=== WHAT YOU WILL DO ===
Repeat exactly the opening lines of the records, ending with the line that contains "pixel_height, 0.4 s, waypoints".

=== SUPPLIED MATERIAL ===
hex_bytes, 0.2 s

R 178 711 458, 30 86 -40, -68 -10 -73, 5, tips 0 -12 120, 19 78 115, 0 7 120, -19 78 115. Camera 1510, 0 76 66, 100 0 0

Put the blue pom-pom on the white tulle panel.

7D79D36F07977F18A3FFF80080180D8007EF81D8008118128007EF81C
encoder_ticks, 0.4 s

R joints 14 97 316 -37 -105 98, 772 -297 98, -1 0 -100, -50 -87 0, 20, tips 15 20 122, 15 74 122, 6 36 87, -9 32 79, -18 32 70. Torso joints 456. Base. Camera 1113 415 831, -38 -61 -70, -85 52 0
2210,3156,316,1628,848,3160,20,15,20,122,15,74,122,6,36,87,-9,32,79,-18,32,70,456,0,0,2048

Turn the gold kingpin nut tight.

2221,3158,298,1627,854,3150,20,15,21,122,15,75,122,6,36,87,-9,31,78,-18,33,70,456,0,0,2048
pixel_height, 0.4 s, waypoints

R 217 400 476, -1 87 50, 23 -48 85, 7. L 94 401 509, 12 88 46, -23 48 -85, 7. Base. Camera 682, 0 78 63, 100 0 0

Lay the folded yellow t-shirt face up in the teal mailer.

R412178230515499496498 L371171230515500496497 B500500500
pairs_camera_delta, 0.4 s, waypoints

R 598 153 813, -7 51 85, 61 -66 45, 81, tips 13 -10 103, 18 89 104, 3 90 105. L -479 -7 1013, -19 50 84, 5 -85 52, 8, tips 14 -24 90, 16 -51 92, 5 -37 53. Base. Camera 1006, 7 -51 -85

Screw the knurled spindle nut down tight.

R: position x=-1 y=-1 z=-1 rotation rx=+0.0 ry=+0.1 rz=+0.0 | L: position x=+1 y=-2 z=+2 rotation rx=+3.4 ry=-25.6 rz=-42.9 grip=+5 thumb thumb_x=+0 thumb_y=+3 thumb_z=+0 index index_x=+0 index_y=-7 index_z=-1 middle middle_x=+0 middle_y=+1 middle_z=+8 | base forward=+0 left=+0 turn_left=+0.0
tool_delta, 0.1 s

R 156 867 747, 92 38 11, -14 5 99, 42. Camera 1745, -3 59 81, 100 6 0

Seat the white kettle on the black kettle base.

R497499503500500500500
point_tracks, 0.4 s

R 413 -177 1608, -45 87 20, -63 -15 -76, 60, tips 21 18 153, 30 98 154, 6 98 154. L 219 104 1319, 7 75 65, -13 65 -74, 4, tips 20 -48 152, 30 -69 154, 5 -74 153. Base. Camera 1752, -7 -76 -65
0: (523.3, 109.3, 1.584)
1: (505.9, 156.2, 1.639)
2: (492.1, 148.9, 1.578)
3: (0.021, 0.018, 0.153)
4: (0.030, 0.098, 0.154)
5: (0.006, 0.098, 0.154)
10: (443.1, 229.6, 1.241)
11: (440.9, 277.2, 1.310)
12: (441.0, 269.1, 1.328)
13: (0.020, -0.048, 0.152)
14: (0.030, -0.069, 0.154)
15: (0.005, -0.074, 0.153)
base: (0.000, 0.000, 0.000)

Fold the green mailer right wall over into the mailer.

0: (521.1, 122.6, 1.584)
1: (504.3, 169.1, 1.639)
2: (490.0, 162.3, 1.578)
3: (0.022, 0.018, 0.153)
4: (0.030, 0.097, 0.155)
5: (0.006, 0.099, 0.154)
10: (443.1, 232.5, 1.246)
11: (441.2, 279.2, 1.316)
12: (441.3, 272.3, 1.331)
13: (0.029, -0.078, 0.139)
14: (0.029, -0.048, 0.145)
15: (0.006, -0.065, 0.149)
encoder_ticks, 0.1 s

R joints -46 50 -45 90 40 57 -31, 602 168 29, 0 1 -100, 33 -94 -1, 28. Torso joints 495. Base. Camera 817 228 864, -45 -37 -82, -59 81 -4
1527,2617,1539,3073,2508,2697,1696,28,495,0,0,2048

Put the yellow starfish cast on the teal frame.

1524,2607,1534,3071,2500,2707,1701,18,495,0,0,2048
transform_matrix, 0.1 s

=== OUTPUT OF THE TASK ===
hex_bytes, 0.2 s

R 178 711 458, 30 86 -40, -68 -10 -73, 5, tips 0 -12 120, 19 78 115, 0 7 120, -19 78 115. Camera 1510, 0 76 66, 100 0 0

Put the blue pom-pom on the white tulle panel.

7D79D36F07977F18A3FFF80080180D8007EF81D8008118128007EF81C
encoder_ticks, 0.4 s

R joints 14 97 316 -37 -105 98, 772 -297 98, -1 0 -100, -50 -87 0, 20, tips 15 20 122, 15 74 122, 6 36 87, -9 32 79, -18 32 70. Torso joints 456. Base. Camera 1113 415 831, -38 -61 -70, -85 52 0
2210,3156,316,1628,848,3160,20,15,20,122,15,74,122,6,36,87,-9,32,79,-18,32,70,456,0,0,2048

Turn the gold kingpin nut tight.

2221,3158,298,1627,854,3150,20,15,21,122,15,75,122,6,36,87,-9,31,78,-18,33,70,456,0,0,2048
pixel_height, 0.4 s, waypoints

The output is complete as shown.